Le certain c’est que le mousse ne fut remarqué dehors par personne, ni entendu. Pourtant il vit sept matelots assemblés au gaillard d’arrière et qui discutaient à voix basse. Il s’approcha en rampant et sut ce dont il retournait…

Il courut à Adussias, qui, nue, attendait sur sa couchette le retour de l’amant chéri :

— Adussias, c’est la révolte.

La femme se leva sur son séant.

— Quoi ?

— Oui ! ils sont plusieurs qui vont venir te couper la tête. J’ai vu le sabre…

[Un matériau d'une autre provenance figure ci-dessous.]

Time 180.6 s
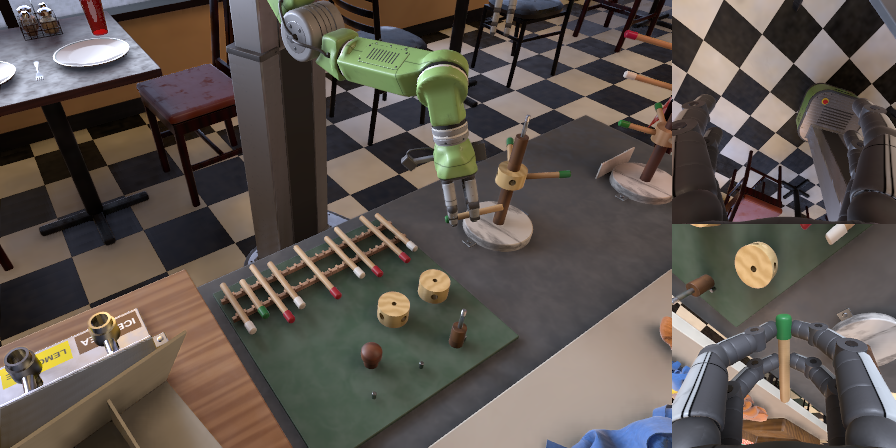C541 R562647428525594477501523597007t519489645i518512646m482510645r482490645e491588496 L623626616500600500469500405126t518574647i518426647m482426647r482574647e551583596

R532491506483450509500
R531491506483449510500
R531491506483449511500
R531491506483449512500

Adussias était femme de décision si elle était aussi et surtout femme d’autre chose. Elle ouvrit précipitamment la porte secrète de sa vaste cabine de commandante, et fut dans un petit couloir menant au dépôt des armes et où elle avait elle-même préparé diverses choses pour une fuite. Car elle se méfiait.

Le mousse suivait.

Le temps de compter jusqu’à cent et par une trappe à côté du gouvernail, après avoir tué le timonier d’un coup de sabre, Adussias descend de l’eau, des vivres, du rhum et divers ballots dans le petit youyou qui remplace la chaloupe avec laquelle s’est enfui le marquis. Bientôt tout est prêt. On coupe le câble et le Saint-Elme s’éloigne lentement…

On entend à cette minute hurler les matelots conjurés. Ils ont enfoncé la porte de la cabine où devrait les attendre la capitaine, mais ils ont trouvé le lit vide… Et Pissacier jette aux étoiles des injures ibériques qui sonnent.

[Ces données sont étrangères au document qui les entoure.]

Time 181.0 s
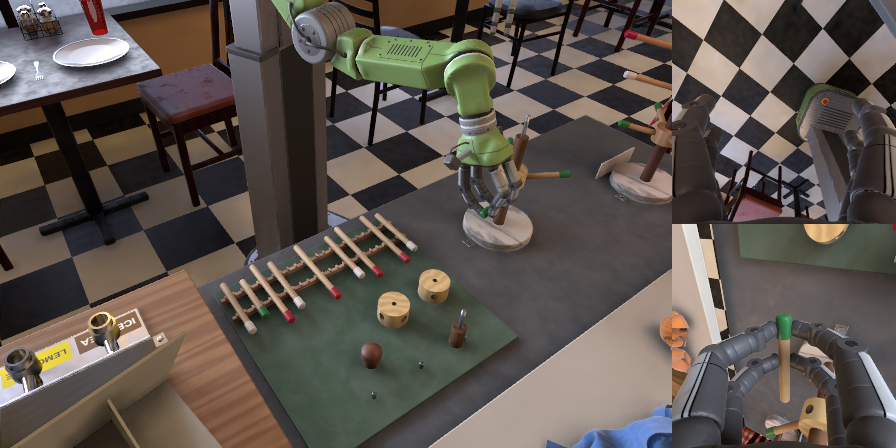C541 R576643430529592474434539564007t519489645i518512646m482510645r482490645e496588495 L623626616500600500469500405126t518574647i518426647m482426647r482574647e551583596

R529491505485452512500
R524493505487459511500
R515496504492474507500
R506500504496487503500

Cependant, quatre matelots, initiés aux délices qu’elle sait offrir dans les circonstances notables, lui réclament à cette occasion de les satisfaire sur-le-champ. Elle s’y adonne, sentant que le malheur est sur sa tête. C’est que la prise de possession du Saint-Elme s’accompagne de diverses mises à mort. Les familiers de la belle Adussias sont pendus. Il y en a trois. Et Pissacier se voit, par le nouveau commandant Pête-Dur, qui veut faire régner la discipline, promue au titre de maîtresse d’équipage. C’est-à-dire qu’elle aura à tour de rôle, et après tirage au sort hebdomadaire, fait le dimanche, à satisfaire l’équipage à raison de deux hommes par jour, un de midi à minuit et un de minuit à midi…

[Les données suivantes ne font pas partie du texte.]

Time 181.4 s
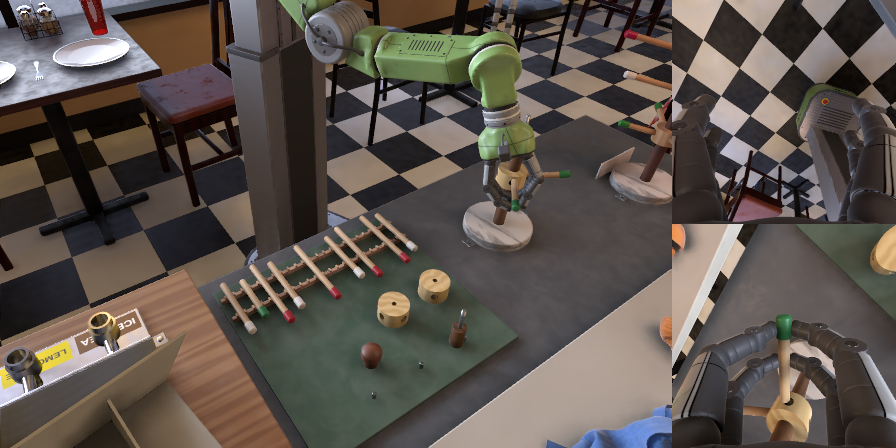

Comme elle proteste. Pête-Dur lui administre un bon coup de gourdin sur les fesses et ordonne qu’on l’attache à son lit. On le fit…

Sa misère ne devait durer que trois jours, au surplus, car le quatrième on se trouva en vue de l’îlot Saint-Gardinien où le Saint-Elme s’échoua et fut démoli par une tempête. Il ne resta, de la bande de pirates, que trois membres. Pissacier avait été oubliée sur son lit et coula avec le bateau.

Revenons à Adussias. Avec le mousse elle sut si bien, le jour venu, se diriger à la voile qu’avant d’avoir épuisé son eau et ses vivres, elle touchait l’île de Celtigo da Ponte la plus basse des Antilles.

Là, elle sut utilement complaire, surtout par son ardeur insatiable et ses connaissances galantes, à la population nègre du cru. Pour ce, on la nomma grande prêtresse du dieu de ce pays qui est le Grand Urubu.

Elle dut, il est vrai, laisser manger le pauvre mousse, car ces nègres étaient anthropophages.

Un an passa. Des navires pirates vinrent visiter l’île et Adussias put goûter du gigot de Cul-d’Escale, surpris, cuit et dévoré avec plusieurs de ses compagnons.

Mais deux années après ces événements, trois frégates battant pavillon français arrivèrent dans l’île et firent un affreux massacre des cannibales.

C’est alors qu’Adussias se fit connaître et affirma pouvoir fournir de grands trésors si on la laissait gouverner Celtigo.

Après délibération on y consentit. Adussias reçut, l’année suivante, une Commission du Roi de France. C’est à elle que sont dues les magnifiques plantations qui ornent l’île et font sa fortune.

Dix années plus tard, elle revint à Marseille près de sa patrie et son titre de Gouverneur lui valut l’estime publique.

Elle eut la Croix de Saint-Louis qui l’honora et vécut bourgeoisement, dès lors, sans que personne soupçonnât ses anciennes mœurs. On savait seulement qu’elle aimait beaucoup les petits garçons. Mais la chose n’est pas si rare. Elle est immorale, c’est entendu, d’une femme médiocre et sans gloire. Toutefois, elle devient méritoire et propre à confirmer les bons sentiments de l’estime sociale, lorsque c’est simplement le goût d’une femme glorieuse et dont la vie accidentée racheta bien des petits accidents de volupté.